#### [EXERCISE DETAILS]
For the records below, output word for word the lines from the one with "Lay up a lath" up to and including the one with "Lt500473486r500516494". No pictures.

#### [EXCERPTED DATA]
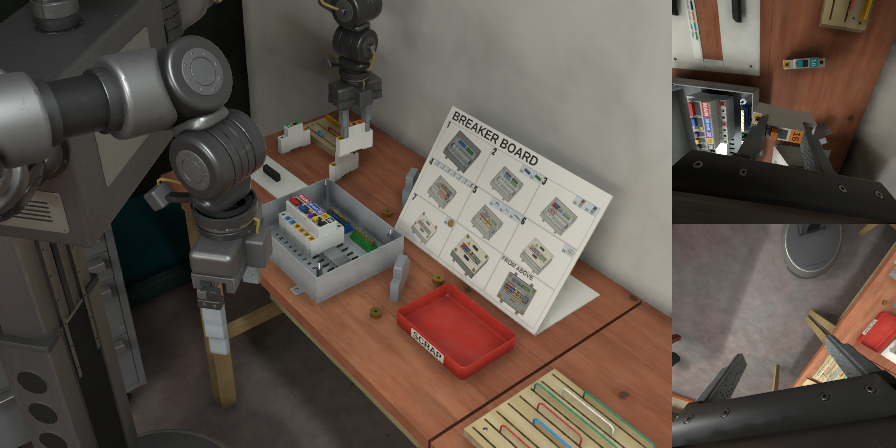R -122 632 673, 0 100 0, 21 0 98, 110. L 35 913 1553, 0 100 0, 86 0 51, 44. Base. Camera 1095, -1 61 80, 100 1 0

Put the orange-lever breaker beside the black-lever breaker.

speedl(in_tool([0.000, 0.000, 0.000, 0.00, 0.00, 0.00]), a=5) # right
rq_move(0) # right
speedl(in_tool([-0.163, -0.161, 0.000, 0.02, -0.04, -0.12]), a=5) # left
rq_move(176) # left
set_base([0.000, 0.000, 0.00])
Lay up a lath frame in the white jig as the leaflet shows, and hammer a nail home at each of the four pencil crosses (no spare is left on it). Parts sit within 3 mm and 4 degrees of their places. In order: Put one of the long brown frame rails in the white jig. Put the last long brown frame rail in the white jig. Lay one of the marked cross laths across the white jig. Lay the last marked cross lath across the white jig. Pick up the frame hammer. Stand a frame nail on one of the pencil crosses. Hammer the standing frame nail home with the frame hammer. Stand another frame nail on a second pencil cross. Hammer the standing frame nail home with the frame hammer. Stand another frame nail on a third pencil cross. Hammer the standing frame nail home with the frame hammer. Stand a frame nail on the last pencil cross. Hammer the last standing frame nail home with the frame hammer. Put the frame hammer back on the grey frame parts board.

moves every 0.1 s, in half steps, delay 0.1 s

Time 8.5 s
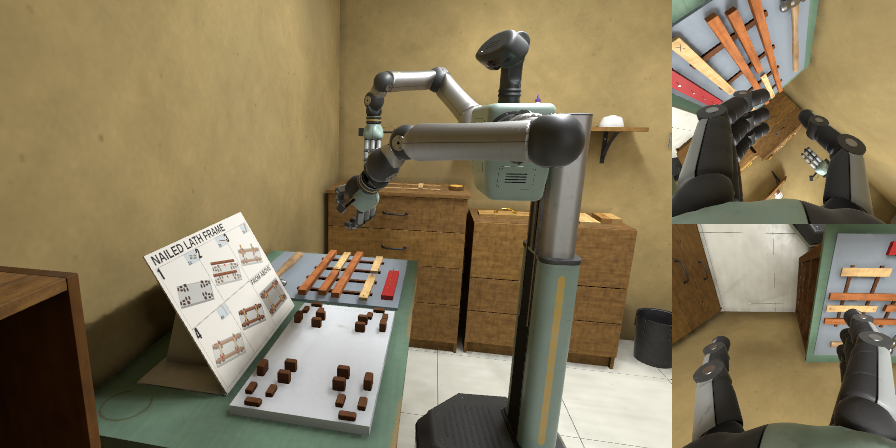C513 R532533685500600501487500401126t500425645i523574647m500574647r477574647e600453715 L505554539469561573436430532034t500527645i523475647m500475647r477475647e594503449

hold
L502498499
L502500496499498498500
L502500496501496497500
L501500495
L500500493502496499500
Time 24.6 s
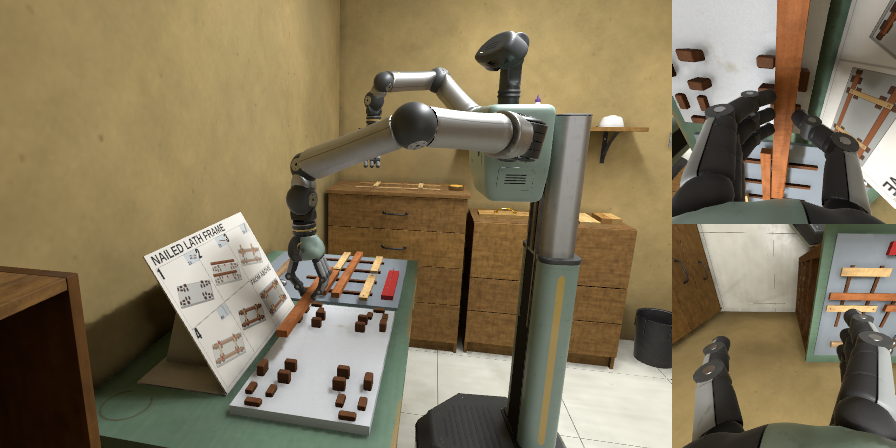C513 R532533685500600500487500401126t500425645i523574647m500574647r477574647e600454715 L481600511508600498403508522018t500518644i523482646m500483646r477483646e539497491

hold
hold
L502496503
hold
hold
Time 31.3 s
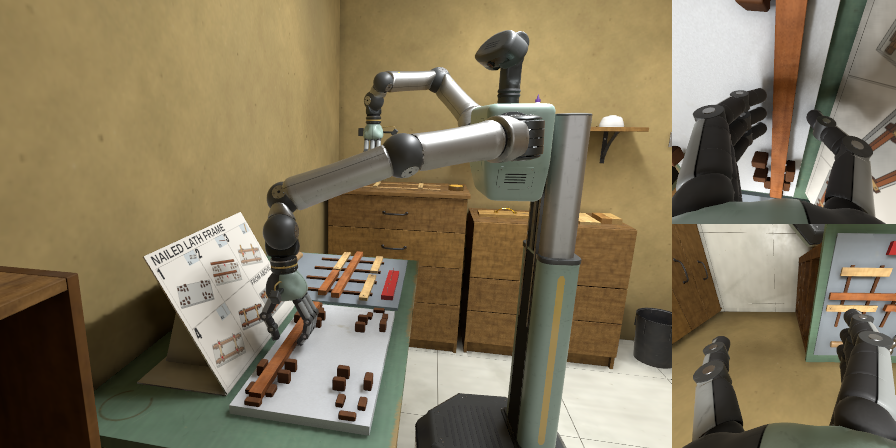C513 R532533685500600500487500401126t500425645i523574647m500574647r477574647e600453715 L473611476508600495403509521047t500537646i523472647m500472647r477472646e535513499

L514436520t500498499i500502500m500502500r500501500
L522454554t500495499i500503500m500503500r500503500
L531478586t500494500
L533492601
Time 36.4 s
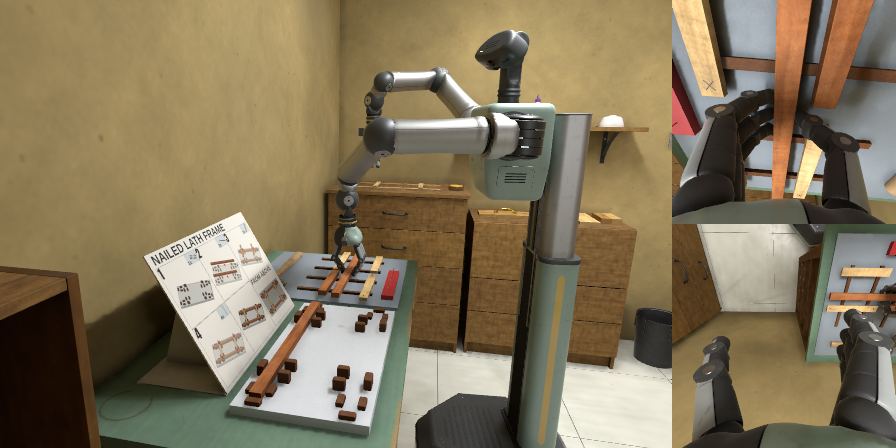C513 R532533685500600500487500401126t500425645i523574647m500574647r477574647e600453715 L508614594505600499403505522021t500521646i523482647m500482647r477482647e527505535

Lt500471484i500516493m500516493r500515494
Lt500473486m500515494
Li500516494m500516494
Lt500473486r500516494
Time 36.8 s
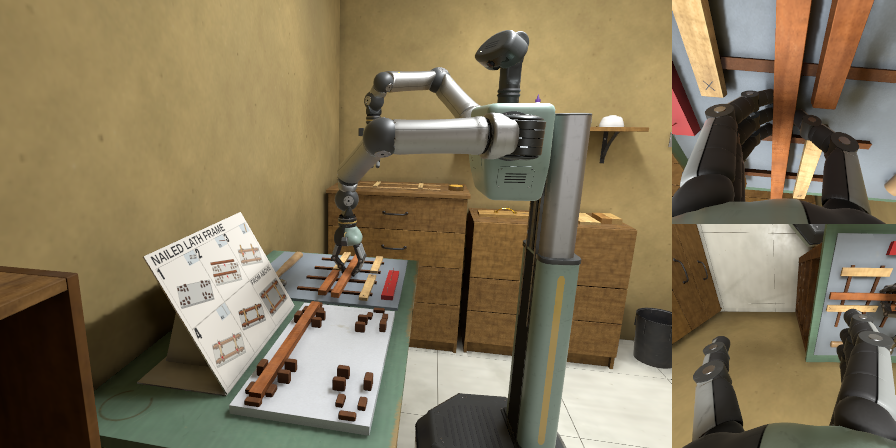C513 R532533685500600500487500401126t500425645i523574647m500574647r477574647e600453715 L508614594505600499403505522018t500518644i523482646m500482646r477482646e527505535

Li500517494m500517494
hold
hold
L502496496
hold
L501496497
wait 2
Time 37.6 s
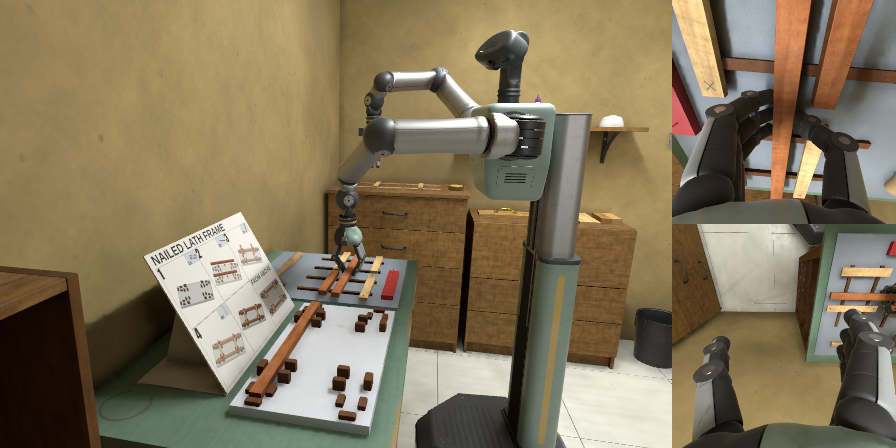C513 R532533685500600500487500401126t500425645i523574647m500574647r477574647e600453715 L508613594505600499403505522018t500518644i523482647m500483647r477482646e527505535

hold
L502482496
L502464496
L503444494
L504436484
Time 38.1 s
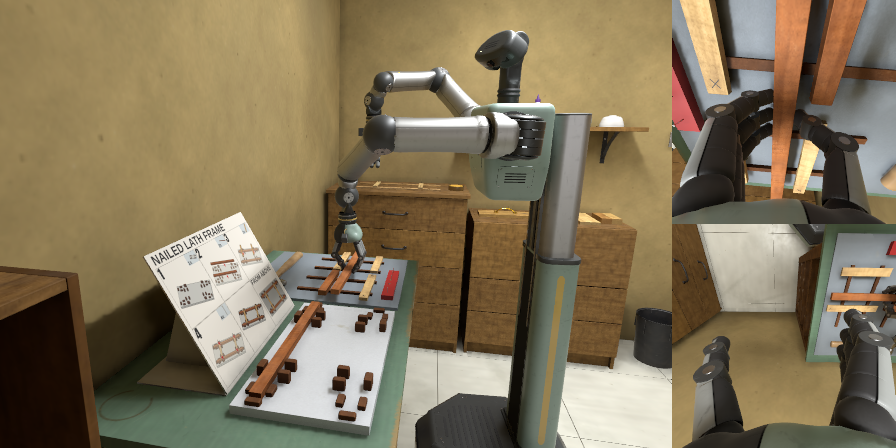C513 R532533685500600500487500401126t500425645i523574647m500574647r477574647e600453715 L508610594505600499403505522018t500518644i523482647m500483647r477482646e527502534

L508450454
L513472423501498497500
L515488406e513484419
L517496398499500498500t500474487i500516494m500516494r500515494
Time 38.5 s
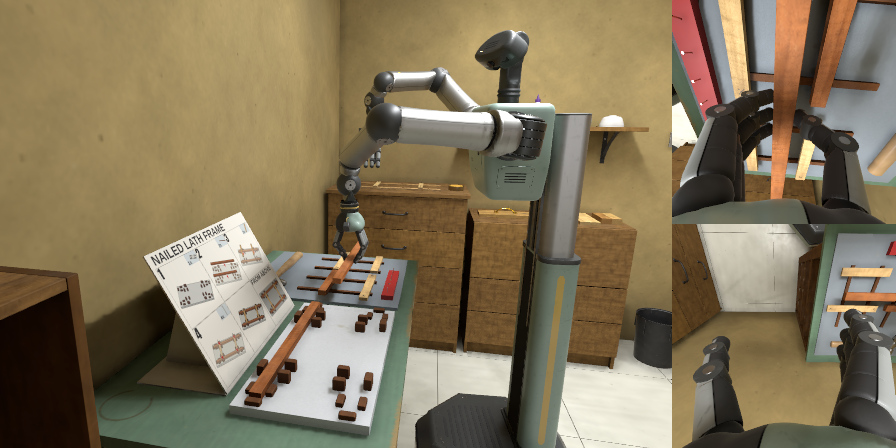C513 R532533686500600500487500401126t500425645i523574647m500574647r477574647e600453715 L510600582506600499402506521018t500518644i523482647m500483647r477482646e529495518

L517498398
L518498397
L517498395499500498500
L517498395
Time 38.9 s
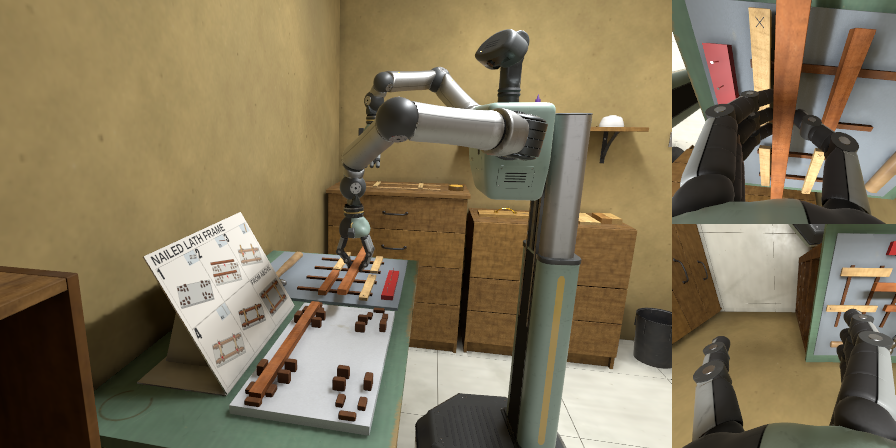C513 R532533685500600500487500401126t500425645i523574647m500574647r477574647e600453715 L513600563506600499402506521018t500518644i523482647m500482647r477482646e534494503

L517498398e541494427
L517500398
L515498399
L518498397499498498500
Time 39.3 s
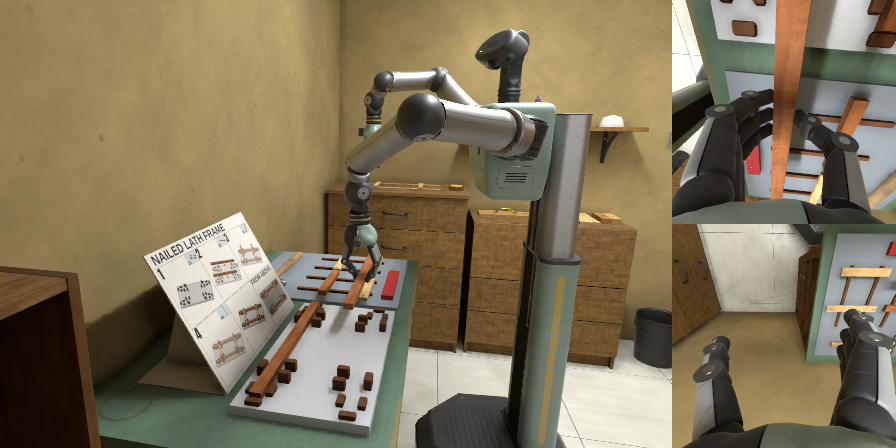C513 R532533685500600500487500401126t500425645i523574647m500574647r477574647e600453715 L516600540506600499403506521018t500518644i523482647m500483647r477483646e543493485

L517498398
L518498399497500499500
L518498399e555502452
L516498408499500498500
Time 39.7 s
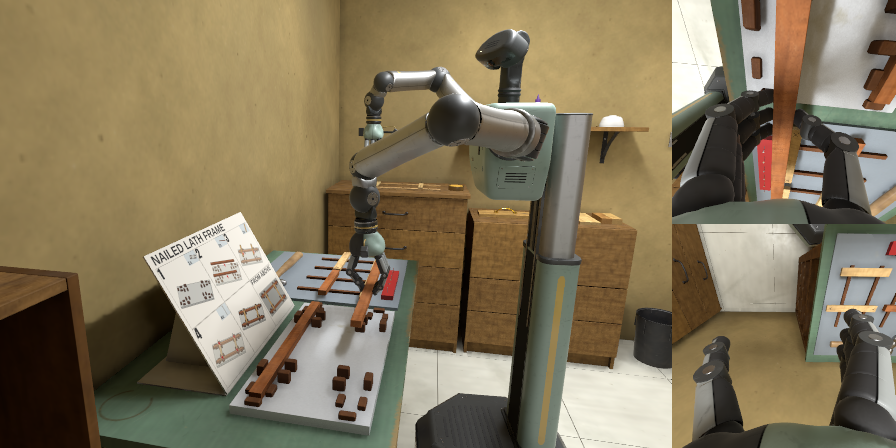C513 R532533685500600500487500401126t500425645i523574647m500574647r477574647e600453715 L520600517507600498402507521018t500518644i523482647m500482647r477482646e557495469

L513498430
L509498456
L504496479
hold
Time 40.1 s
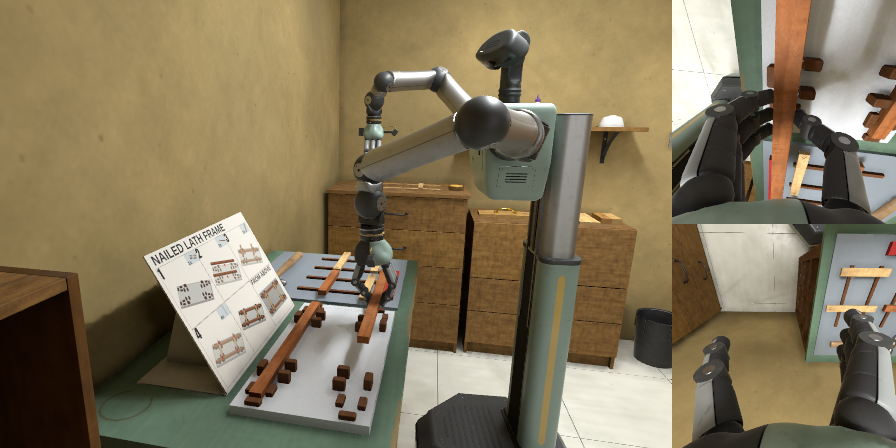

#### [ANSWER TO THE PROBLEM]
Lay up a lath frame in the white jig as the leaflet shows, and hammer a nail home at each of the four pencil crosses (no spare is left on it). Parts sit within 3 mm and 4 degrees of their places. In order: Put one of the long brown frame rails in the white jig. Put the last long brown frame rail in the white jig. Lay one of the marked cross laths across the white jig. Lay the last marked cross lath across the white jig. Pick up the frame hammer. Stand a frame nail on one of the pencil crosses. Hammer the standing frame nail home with the frame hammer. Stand another frame nail on a second pencil cross. Hammer the standing frame nail home with the frame hammer. Stand another frame nail on a third pencil cross. Hammer the standing frame nail home with the frame hammer. Stand a frame nail on the last pencil cross. Hammer the last standing frame nail home with the frame hammer. Put the frame hammer back on the grey frame parts board.

moves every 0.1 s, in half steps, delay 0.1 s

Time 8.5 s
C513 R532533685500600501487500401126t500425645i523574647m500574647r477574647e600453715 L505554539469561573436430532034t500527645i523475647m500475647r477475647e594503449

hold
L502498499
L502500496499498498500
L502500496501496497500
L501500495
L500500493502496499500
Time 24.6 s
C513 R532533685500600500487500401126t500425645i523574647m500574647r477574647e600454715 L481600511508600498403508522018t500518644i523482646m500483646r477483646e539497491

hold
hold
L502496503
hold
hold
Time 31.3 s
C513 R532533685500600500487500401126t500425645i523574647m500574647r477574647e600453715 L473611476508600495403509521047t500537646i523472647m500472647r477472646e535513499

L514436520t500498499i500502500m500502500r500501500
L522454554t500495499i500503500m500503500r500503500
L531478586t500494500
L533492601
Time 36.4 s
C513 R532533685500600500487500401126t500425645i523574647m500574647r477574647e600453715 L508614594505600499403505522021t500521646i523482647m500482647r477482647e527505535

Lt500471484i500516493m500516493r500515494
Lt500473486m500515494
Li500516494m500516494
Lt500473486r500516494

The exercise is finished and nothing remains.